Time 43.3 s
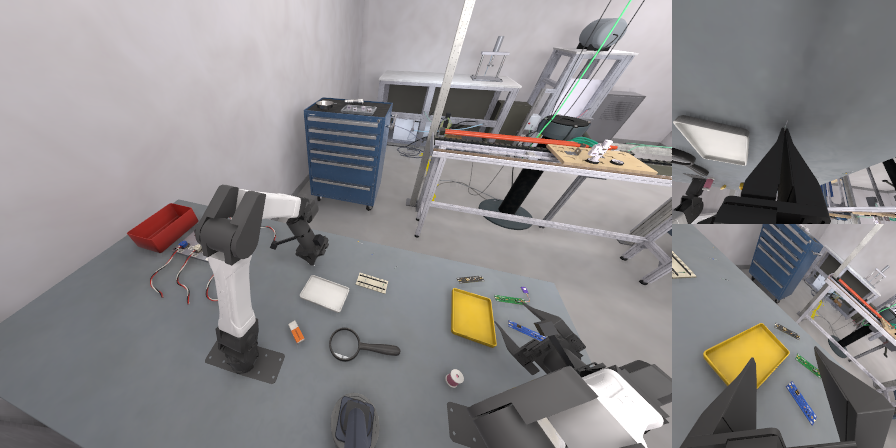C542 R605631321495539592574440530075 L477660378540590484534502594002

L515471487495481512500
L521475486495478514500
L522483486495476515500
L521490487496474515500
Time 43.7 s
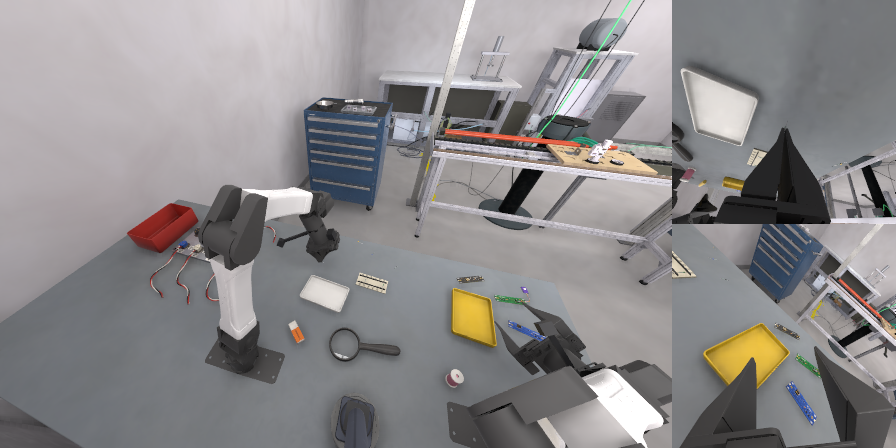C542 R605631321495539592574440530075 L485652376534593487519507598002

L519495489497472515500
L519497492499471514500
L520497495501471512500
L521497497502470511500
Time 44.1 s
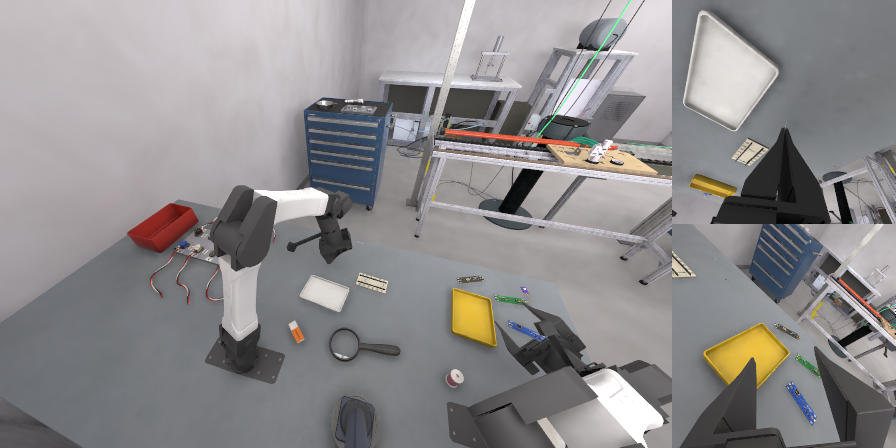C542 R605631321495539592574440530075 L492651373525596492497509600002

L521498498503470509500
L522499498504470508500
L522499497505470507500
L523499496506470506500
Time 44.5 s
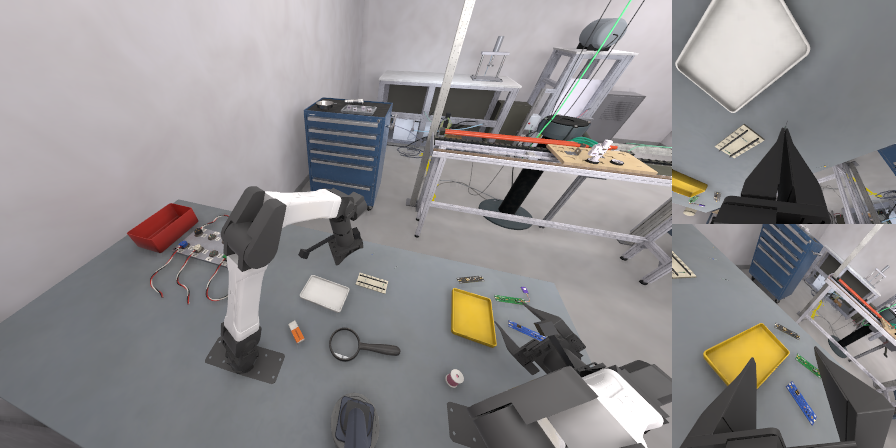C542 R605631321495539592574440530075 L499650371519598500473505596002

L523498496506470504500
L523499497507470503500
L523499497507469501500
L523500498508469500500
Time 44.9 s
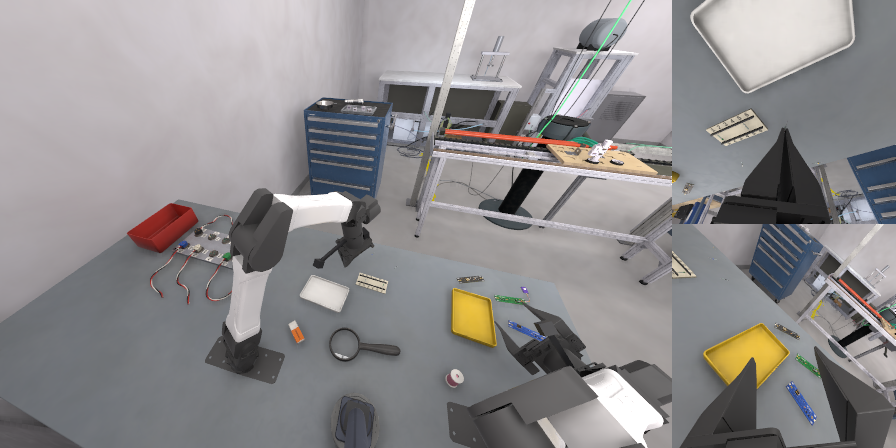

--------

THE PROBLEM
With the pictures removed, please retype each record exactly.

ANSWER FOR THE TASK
Time 43.3 s
C542 R605631321495539592574440530075 L477660378540590484534502594002

L515471487495481512500
L521475486495478514500
L522483486495476515500
L521490487496474515500
Time 43.7 s
C542 R605631321495539592574440530075 L485652376534593487519507598002

L519495489497472515500
L519497492499471514500
L520497495501471512500
L521497497502470511500
Time 44.1 s
C542 R605631321495539592574440530075 L492651373525596492497509600002

L521498498503470509500
L522499498504470508500
L522499497505470507500
L523499496506470506500
Time 44.5 s
C542 R605631321495539592574440530075 L499650371519598500473505596002

L523498496506470504500
L523499497507470503500
L523499497507469501500
L523500498508469500500
Time 44.9 s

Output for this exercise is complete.